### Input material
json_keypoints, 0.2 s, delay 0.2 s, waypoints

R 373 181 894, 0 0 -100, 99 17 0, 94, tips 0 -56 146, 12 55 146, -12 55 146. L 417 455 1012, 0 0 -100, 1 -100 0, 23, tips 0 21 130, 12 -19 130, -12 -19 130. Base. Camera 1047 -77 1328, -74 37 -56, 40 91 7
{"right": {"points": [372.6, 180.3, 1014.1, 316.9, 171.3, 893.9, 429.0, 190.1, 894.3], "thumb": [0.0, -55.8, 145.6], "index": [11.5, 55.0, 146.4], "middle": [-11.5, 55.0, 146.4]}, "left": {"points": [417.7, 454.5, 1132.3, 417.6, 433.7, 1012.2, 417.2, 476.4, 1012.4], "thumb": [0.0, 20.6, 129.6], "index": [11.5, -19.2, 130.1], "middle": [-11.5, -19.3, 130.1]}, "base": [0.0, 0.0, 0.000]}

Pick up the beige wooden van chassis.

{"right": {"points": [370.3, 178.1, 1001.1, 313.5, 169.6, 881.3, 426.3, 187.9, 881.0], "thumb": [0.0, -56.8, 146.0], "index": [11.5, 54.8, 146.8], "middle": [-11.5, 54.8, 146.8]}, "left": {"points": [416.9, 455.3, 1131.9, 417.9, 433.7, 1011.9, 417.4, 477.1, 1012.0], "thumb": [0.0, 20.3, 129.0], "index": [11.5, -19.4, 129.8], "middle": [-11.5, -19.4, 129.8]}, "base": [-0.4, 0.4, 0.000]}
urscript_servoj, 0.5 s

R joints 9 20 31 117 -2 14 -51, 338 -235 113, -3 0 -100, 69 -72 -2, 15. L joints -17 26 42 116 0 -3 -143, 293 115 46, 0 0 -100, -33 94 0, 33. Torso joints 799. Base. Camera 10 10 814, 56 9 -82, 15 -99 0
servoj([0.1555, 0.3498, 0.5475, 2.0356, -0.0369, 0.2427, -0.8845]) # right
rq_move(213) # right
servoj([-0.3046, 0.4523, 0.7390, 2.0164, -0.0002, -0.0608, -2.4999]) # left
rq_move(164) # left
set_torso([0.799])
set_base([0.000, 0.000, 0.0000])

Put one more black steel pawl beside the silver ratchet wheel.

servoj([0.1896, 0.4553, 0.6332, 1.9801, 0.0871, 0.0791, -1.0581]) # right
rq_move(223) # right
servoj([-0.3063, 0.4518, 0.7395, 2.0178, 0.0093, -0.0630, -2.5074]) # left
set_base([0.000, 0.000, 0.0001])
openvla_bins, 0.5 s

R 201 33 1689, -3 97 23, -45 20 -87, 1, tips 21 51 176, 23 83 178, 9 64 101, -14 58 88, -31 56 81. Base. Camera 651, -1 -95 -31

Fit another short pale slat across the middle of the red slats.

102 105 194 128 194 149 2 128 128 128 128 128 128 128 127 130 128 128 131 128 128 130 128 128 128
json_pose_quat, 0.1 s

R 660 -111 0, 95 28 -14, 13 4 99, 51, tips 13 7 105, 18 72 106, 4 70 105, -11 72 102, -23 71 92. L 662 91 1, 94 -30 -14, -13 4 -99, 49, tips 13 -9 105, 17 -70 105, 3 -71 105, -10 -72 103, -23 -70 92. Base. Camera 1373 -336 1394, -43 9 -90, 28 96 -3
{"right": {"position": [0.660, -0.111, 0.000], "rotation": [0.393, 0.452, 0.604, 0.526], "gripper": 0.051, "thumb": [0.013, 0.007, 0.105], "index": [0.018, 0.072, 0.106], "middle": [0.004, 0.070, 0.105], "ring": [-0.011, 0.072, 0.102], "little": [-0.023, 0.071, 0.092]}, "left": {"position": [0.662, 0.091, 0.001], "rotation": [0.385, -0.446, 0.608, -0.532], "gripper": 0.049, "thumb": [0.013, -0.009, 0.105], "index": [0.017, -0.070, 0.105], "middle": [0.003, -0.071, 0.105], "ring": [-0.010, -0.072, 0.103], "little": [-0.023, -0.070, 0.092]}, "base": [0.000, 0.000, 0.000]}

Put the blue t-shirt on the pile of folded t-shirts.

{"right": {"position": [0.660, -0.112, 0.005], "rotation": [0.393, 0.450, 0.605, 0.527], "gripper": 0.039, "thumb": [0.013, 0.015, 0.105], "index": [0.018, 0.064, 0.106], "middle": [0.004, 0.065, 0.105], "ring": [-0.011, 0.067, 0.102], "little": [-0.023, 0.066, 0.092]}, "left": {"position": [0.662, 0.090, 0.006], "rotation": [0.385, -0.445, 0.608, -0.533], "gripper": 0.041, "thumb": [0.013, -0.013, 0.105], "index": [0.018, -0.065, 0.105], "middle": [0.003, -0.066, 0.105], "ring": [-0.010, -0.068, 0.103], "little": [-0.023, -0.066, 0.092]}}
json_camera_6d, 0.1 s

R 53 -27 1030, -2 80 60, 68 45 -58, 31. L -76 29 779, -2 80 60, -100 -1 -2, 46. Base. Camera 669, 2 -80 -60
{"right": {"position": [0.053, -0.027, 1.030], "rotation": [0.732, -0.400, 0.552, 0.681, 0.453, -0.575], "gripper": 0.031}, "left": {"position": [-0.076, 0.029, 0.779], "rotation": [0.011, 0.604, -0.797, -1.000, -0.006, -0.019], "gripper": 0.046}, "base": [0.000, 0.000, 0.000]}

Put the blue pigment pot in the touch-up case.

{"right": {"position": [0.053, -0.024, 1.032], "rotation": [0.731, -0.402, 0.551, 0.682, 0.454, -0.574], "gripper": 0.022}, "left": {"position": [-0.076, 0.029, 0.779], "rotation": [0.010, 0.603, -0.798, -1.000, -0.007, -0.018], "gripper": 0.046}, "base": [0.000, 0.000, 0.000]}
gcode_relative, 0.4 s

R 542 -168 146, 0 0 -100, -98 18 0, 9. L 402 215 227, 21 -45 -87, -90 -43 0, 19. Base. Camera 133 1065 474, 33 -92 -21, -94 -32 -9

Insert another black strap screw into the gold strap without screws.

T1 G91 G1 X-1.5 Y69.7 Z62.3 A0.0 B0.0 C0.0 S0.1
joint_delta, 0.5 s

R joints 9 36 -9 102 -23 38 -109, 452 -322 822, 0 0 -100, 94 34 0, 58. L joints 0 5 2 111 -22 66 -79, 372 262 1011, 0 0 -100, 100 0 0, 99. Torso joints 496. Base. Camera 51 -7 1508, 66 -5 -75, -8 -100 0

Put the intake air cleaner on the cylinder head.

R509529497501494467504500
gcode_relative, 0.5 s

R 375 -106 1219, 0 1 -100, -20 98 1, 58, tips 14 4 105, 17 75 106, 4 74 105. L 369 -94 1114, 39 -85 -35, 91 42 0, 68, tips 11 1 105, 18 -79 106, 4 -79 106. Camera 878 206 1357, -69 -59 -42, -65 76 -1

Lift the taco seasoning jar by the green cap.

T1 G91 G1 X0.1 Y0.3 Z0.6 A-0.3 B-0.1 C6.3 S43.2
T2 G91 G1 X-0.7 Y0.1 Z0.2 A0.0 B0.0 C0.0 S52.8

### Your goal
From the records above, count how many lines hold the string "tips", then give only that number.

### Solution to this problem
4